Une allocation équilibrée combine généralement :
- Une poche de sécurité sur livret ou fonds euros, calibrée sur trois à six mois de dépenses courantes
- Une exposition actions via PEA ou unités de compte en assurance-vie, pour capter le rendement de long terme
- Une composante immobilière (SCPI, SCI ou locatif direct) pour diversifier les sources de revenus et réduire la corrélation globale du portefeuille

La répartition exacte entre ces trois poches varie selon la tolérance au risque et l’horizon de placement. Un investisseur de trente ans avec un objectif à vingt ans n’a pas les mêmes contraintes qu’un épargnant proche de la retraite.
Risques et biais à intégrer avant de se positionner
Le rapport annuel 2025 du médiateur de l’AMF souligne un point rarement abordé : l’influence des réseaux sociaux sur les décisions d’investissement des particuliers constitue un facteur de risque croissant. Les recommandations non régulées poussent certains épargnants vers des produits inadaptés à leur profil.
Trois biais fréquents méritent attention. Le biais de récence pousse à surpondérer la classe d’actifs qui a le mieux performé récemment. Le biais de confirmation conduit à ne lire que les analyses qui valident un choix déjà fait. Le biais d’ancrage fixe une attente de rendement irréaliste basée sur une performance passée exceptionnelle.

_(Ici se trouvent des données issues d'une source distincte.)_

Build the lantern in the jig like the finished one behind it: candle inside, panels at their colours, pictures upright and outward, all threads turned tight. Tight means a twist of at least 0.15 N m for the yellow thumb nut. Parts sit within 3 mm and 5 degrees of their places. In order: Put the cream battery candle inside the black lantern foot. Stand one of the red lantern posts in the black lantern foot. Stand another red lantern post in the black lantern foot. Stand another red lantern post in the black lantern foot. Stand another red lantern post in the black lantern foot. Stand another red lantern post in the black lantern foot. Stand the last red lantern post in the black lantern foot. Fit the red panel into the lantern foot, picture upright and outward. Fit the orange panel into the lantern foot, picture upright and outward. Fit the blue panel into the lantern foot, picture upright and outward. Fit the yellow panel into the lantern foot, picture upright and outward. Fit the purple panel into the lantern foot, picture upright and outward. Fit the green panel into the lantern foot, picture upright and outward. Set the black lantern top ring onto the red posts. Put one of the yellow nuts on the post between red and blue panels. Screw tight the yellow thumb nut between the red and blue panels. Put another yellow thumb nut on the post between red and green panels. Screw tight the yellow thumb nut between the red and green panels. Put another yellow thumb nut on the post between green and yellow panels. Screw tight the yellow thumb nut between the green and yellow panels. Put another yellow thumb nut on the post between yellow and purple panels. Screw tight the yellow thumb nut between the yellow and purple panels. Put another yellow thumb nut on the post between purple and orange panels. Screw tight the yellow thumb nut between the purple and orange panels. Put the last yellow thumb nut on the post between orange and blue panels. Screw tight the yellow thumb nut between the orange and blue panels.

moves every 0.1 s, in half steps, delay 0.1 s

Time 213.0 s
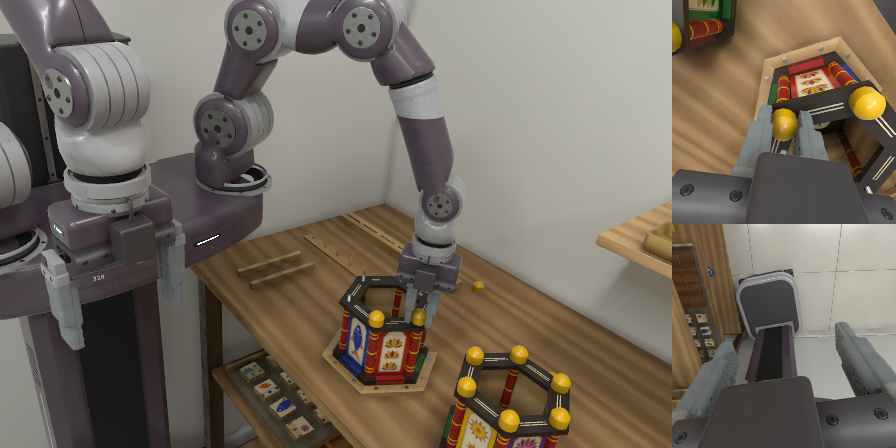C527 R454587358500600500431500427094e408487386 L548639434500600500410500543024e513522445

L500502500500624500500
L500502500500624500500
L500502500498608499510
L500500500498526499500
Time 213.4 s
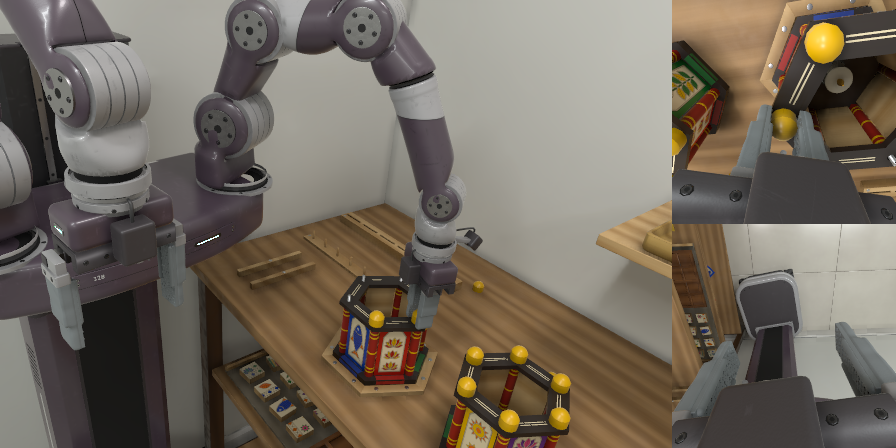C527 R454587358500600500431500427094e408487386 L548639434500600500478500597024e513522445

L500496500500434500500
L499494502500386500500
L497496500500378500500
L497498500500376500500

La décollecte massive des livrets et l’afflux vers les actions montrent que les flux d’épargne en France ont changé de direction. La donnée clé reste celle-ci : 18,2 milliards d’euros orientés vers les fonds propres en 2025. Adapter sa stratégie à cette réalité, sans céder aux effets de mode, reste la ligne de conduite la plus solide pour préserver et faire croître un capital.